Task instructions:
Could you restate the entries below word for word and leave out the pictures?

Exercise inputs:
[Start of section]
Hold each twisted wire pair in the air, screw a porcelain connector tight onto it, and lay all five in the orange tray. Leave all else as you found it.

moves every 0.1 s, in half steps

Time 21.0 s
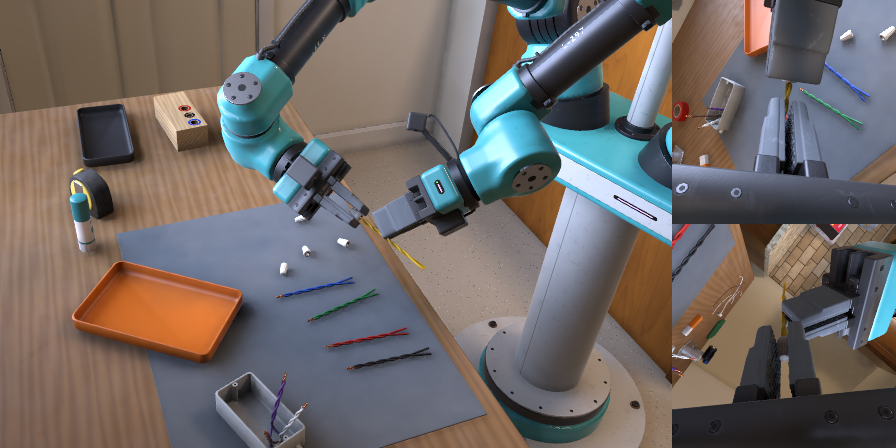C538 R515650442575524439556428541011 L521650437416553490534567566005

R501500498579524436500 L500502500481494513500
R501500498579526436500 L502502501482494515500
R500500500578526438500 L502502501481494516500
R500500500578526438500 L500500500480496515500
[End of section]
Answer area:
Hold each twisted wire pair in the air, screw a porcelain connector tight onto it, and lay all five in the orange tray. Leave all else as you found it.

moves every 0.1 s, in half steps

Time 21.0 s
C538 R515650442575524439556428541011 L521650437416553490534567566005

R501500498579524436500 L500502500481494513500
R501500498579526436500 L502502501482494515500
R500500500578526438500 L502502501481494516500
R500500500578526438500 L500500500480496515500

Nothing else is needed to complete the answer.